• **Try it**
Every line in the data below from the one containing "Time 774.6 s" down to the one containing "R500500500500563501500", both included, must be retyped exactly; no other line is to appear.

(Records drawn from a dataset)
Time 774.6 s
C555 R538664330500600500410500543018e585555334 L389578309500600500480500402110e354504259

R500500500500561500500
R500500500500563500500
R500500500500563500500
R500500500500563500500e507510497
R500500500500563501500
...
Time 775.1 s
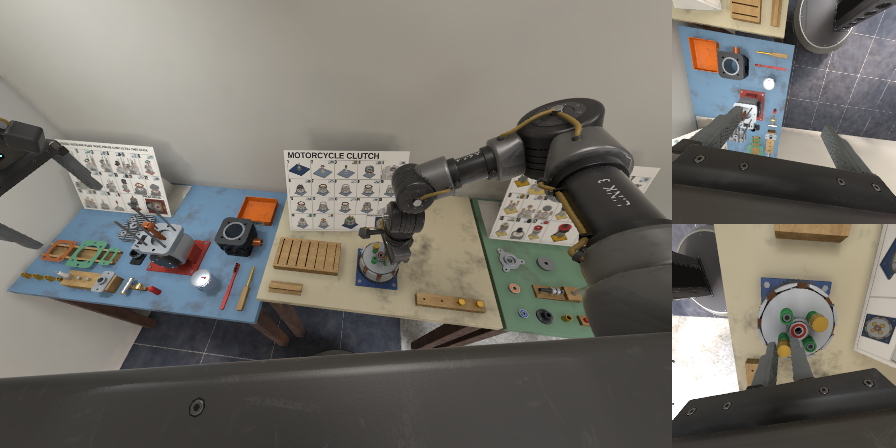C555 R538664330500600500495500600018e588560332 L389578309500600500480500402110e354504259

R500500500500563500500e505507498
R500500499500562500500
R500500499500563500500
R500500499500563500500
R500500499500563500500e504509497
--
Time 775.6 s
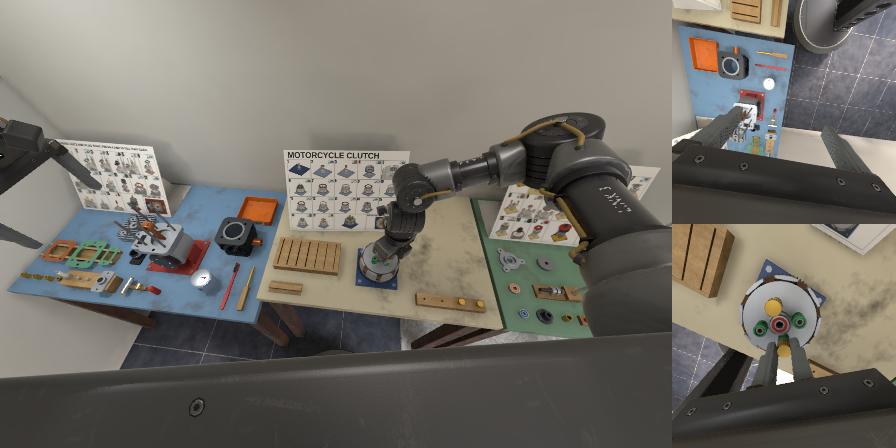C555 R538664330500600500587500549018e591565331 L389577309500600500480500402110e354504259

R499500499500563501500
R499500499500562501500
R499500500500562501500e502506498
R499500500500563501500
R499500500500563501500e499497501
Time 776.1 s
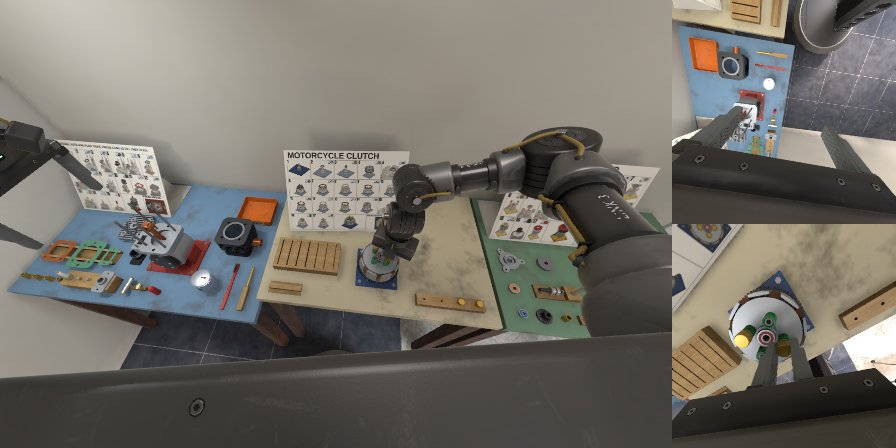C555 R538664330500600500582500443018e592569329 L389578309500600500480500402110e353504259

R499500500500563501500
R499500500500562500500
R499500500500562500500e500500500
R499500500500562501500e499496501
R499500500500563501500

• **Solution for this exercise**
Time 774.6 s
C555 R538664330500600500410500543018e585555334 L389578309500600500480500402110e354504259

R500500500500561500500
R500500500500563500500
R500500500500563500500
R500500500500563500500e507510497
R500500500500563501500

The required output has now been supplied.